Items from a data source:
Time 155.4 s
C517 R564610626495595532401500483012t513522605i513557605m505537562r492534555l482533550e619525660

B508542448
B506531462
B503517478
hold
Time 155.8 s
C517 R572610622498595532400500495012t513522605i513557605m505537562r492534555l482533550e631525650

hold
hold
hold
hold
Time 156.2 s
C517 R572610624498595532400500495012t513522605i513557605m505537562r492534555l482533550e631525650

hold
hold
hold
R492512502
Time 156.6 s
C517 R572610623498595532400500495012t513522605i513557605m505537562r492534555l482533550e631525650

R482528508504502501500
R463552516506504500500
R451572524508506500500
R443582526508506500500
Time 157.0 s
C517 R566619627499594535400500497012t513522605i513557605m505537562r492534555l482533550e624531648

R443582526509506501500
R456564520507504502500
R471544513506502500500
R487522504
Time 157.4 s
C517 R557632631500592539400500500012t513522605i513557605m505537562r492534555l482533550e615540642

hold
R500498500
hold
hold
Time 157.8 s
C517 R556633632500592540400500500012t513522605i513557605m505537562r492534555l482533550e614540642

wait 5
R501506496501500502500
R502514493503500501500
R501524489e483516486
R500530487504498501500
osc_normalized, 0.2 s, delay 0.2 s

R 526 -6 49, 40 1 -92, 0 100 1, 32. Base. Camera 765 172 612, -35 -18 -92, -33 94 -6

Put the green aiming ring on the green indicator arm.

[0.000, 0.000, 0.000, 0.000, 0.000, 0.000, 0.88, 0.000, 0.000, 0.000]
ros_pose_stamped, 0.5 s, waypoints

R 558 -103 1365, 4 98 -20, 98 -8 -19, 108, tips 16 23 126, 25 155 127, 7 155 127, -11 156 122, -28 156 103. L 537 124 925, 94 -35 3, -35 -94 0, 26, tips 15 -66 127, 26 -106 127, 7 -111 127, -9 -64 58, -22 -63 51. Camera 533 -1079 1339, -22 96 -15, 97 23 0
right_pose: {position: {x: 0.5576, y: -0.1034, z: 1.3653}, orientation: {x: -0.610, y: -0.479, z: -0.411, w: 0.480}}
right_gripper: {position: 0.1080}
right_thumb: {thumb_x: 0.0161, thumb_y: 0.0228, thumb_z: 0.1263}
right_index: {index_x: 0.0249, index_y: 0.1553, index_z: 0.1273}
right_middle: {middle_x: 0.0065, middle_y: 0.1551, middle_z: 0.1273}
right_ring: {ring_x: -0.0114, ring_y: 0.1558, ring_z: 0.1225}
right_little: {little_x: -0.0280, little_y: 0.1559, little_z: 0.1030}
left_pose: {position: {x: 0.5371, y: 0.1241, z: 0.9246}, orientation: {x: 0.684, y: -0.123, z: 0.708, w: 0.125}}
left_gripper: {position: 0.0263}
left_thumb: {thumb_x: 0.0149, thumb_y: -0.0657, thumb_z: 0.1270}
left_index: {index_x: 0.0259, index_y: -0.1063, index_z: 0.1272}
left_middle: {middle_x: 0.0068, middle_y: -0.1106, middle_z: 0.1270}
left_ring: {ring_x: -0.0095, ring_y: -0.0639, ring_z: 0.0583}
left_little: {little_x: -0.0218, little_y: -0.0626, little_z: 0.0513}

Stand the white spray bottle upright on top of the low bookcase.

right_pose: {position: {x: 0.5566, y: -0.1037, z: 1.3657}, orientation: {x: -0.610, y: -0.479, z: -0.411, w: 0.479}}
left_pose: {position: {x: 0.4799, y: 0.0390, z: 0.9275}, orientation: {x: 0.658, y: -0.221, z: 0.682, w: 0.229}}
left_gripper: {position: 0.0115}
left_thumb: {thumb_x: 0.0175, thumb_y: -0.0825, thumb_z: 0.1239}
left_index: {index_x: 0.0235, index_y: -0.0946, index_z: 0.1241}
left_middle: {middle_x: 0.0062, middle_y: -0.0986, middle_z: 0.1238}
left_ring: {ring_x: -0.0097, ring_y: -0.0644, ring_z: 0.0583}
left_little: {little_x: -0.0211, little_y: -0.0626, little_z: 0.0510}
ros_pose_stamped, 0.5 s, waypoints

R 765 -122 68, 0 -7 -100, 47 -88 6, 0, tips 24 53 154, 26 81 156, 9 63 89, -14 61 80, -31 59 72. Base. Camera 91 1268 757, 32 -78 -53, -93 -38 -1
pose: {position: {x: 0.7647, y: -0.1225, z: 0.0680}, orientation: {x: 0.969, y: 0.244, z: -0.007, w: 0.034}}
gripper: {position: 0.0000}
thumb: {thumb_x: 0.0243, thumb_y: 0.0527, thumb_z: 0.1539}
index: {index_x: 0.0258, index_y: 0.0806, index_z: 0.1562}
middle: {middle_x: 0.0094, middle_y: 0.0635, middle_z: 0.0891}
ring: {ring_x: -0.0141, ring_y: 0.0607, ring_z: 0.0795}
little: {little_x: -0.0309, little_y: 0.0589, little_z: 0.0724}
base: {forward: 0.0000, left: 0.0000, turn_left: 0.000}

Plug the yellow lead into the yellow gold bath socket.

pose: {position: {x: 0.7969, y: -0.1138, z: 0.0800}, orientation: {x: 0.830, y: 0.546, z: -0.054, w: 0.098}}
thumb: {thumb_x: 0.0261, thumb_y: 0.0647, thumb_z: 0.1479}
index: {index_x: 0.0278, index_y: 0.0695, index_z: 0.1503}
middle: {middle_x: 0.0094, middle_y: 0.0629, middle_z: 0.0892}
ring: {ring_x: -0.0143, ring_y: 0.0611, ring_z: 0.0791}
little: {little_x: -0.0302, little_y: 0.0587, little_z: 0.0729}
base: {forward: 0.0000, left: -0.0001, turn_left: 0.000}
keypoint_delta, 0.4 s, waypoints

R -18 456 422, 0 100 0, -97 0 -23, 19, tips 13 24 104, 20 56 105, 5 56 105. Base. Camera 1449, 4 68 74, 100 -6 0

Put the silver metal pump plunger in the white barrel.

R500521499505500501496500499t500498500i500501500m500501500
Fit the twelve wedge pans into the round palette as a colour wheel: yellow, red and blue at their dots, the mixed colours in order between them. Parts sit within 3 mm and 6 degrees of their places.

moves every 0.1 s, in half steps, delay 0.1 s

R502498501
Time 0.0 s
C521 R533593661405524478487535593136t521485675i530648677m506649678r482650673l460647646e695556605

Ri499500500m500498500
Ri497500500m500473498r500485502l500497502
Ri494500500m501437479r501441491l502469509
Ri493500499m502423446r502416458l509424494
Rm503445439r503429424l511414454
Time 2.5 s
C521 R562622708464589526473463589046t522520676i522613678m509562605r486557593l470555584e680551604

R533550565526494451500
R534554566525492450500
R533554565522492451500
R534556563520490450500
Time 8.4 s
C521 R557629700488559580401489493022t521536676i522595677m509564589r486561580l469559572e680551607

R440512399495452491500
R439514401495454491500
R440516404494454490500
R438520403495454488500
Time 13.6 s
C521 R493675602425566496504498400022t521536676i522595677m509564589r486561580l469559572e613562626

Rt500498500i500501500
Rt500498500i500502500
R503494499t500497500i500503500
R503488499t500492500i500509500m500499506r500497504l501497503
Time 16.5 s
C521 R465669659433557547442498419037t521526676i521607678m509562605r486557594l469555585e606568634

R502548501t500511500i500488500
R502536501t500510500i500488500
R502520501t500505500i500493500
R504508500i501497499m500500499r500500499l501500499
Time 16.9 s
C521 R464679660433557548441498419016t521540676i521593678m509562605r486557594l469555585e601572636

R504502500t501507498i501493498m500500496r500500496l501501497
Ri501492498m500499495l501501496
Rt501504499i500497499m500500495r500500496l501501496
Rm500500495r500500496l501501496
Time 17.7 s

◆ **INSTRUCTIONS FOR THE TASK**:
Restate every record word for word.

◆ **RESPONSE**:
Time 155.4 s
C517 R564610626495595532401500483012t513522605i513557605m505537562r492534555l482533550e619525660

B508542448
B506531462
B503517478
hold
Time 155.8 s
C517 R572610622498595532400500495012t513522605i513557605m505537562r492534555l482533550e631525650

hold
hold
hold
hold
Time 156.2 s
C517 R572610624498595532400500495012t513522605i513557605m505537562r492534555l482533550e631525650

hold
hold
hold
R492512502
Time 156.6 s
C517 R572610623498595532400500495012t513522605i513557605m505537562r492534555l482533550e631525650

R482528508504502501500
R463552516506504500500
R451572524508506500500
R443582526508506500500
Time 157.0 s
C517 R566619627499594535400500497012t513522605i513557605m505537562r492534555l482533550e624531648

R443582526509506501500
R456564520507504502500
R471544513506502500500
R487522504
Time 157.4 s
C517 R557632631500592539400500500012t513522605i513557605m505537562r492534555l482533550e615540642

hold
R500498500
hold
hold
Time 157.8 s
C517 R556633632500592540400500500012t513522605i513557605m505537562r492534555l482533550e614540642

wait 5
R501506496501500502500
R502514493503500501500
R501524489e483516486
R500530487504498501500
osc_normalized, 0.2 s, delay 0.2 s

R 526 -6 49, 40 1 -92, 0 100 1, 32. Base. Camera 765 172 612, -35 -18 -92, -33 94 -6

Put the green aiming ring on the green indicator arm.

[0.000, 0.000, 0.000, 0.000, 0.000, 0.000, 0.88, 0.000, 0.000, 0.000]
ros_pose_stamped, 0.5 s, waypoints

R 558 -103 1365, 4 98 -20, 98 -8 -19, 108, tips 16 23 126, 25 155 127, 7 155 127, -11 156 122, -28 156 103. L 537 124 925, 94 -35 3, -35 -94 0, 26, tips 15 -66 127, 26 -106 127, 7 -111 127, -9 -64 58, -22 -63 51. Camera 533 -1079 1339, -22 96 -15, 97 23 0
right_pose: {position: {x: 0.5576, y: -0.1034, z: 1.3653}, orientation: {x: -0.610, y: -0.479, z: -0.411, w: 0.480}}
right_gripper: {position: 0.1080}
right_thumb: {thumb_x: 0.0161, thumb_y: 0.0228, thumb_z: 0.1263}
right_index: {index_x: 0.0249, index_y: 0.1553, index_z: 0.1273}
right_middle: {middle_x: 0.0065, middle_y: 0.1551, middle_z: 0.1273}
right_ring: {ring_x: -0.0114, ring_y: 0.1558, ring_z: 0.1225}
right_little: {little_x: -0.0280, little_y: 0.1559, little_z: 0.1030}
left_pose: {position: {x: 0.5371, y: 0.1241, z: 0.9246}, orientation: {x: 0.684, y: -0.123, z: 0.708, w: 0.125}}
left_gripper: {position: 0.0263}
left_thumb: {thumb_x: 0.0149, thumb_y: -0.0657, thumb_z: 0.1270}
left_index: {index_x: 0.0259, index_y: -0.1063, index_z: 0.1272}
left_middle: {middle_x: 0.0068, middle_y: -0.1106, middle_z: 0.1270}
left_ring: {ring_x: -0.0095, ring_y: -0.0639, ring_z: 0.0583}
left_little: {little_x: -0.0218, little_y: -0.0626, little_z: 0.0513}

Stand the white spray bottle upright on top of the low bookcase.

right_pose: {position: {x: 0.5566, y: -0.1037, z: 1.3657}, orientation: {x: -0.610, y: -0.479, z: -0.411, w: 0.479}}
left_pose: {position: {x: 0.4799, y: 0.0390, z: 0.9275}, orientation: {x: 0.658, y: -0.221, z: 0.682, w: 0.229}}
left_gripper: {position: 0.0115}
left_thumb: {thumb_x: 0.0175, thumb_y: -0.0825, thumb_z: 0.1239}
left_index: {index_x: 0.0235, index_y: -0.0946, index_z: 0.1241}
left_middle: {middle_x: 0.0062, middle_y: -0.0986, middle_z: 0.1238}
left_ring: {ring_x: -0.0097, ring_y: -0.0644, ring_z: 0.0583}
left_little: {little_x: -0.0211, little_y: -0.0626, little_z: 0.0510}
ros_pose_stamped, 0.5 s, waypoints

R 765 -122 68, 0 -7 -100, 47 -88 6, 0, tips 24 53 154, 26 81 156, 9 63 89, -14 61 80, -31 59 72. Base. Camera 91 1268 757, 32 -78 -53, -93 -38 -1
pose: {position: {x: 0.7647, y: -0.1225, z: 0.0680}, orientation: {x: 0.969, y: 0.244, z: -0.007, w: 0.034}}
gripper: {position: 0.0000}
thumb: {thumb_x: 0.0243, thumb_y: 0.0527, thumb_z: 0.1539}
index: {index_x: 0.0258, index_y: 0.0806, index_z: 0.1562}
middle: {middle_x: 0.0094, middle_y: 0.0635, middle_z: 0.0891}
ring: {ring_x: -0.0141, ring_y: 0.0607, ring_z: 0.0795}
little: {little_x: -0.0309, little_y: 0.0589, little_z: 0.0724}
base: {forward: 0.0000, left: 0.0000, turn_left: 0.000}

Plug the yellow lead into the yellow gold bath socket.

pose: {position: {x: 0.7969, y: -0.1138, z: 0.0800}, orientation: {x: 0.830, y: 0.546, z: -0.054, w: 0.098}}
thumb: {thumb_x: 0.0261, thumb_y: 0.0647, thumb_z: 0.1479}
index: {index_x: 0.0278, index_y: 0.0695, index_z: 0.1503}
middle: {middle_x: 0.0094, middle_y: 0.0629, middle_z: 0.0892}
ring: {ring_x: -0.0143, ring_y: 0.0611, ring_z: 0.0791}
little: {little_x: -0.0302, little_y: 0.0587, little_z: 0.0729}
base: {forward: 0.0000, left: -0.0001, turn_left: 0.000}
keypoint_delta, 0.4 s, waypoints

R -18 456 422, 0 100 0, -97 0 -23, 19, tips 13 24 104, 20 56 105, 5 56 105. Base. Camera 1449, 4 68 74, 100 -6 0

Put the silver metal pump plunger in the white barrel.

R500521499505500501496500499t500498500i500501500m500501500
Fit the twelve wedge pans into the round palette as a colour wheel: yellow, red and blue at their dots, the mixed colours in order between them. Parts sit within 3 mm and 6 degrees of their places.

moves every 0.1 s, in half steps, delay 0.1 s

R502498501
Time 0.0 s
C521 R533593661405524478487535593136t521485675i530648677m506649678r482650673l460647646e695556605

Ri499500500m500498500
Ri497500500m500473498r500485502l500497502
Ri494500500m501437479r501441491l502469509
Ri493500499m502423446r502416458l509424494
Rm503445439r503429424l511414454
Time 2.5 s
C521 R562622708464589526473463589046t522520676i522613678m509562605r486557593l470555584e680551604

R533550565526494451500
R534554566525492450500
R533554565522492451500
R534556563520490450500
Time 8.4 s
C521 R557629700488559580401489493022t521536676i522595677m509564589r486561580l469559572e680551607

R440512399495452491500
R439514401495454491500
R440516404494454490500
R438520403495454488500
Time 13.6 s
C521 R493675602425566496504498400022t521536676i522595677m509564589r486561580l469559572e613562626

Rt500498500i500501500
Rt500498500i500502500
R503494499t500497500i500503500
R503488499t500492500i500509500m500499506r500497504l501497503
Time 16.5 s
C521 R465669659433557547442498419037t521526676i521607678m509562605r486557594l469555585e606568634

R502548501t500511500i500488500
R502536501t500510500i500488500
R502520501t500505500i500493500
R504508500i501497499m500500499r500500499l501500499
Time 16.9 s
C521 R464679660433557548441498419016t521540676i521593678m509562605r486557594l469555585e601572636

R504502500t501507498i501493498m500500496r500500496l501501497
Ri501492498m500499495l501501496
Rt501504499i500497499m500500495r500500496l501501496
Rm500500495r500500496l501501496
Time 17.7 s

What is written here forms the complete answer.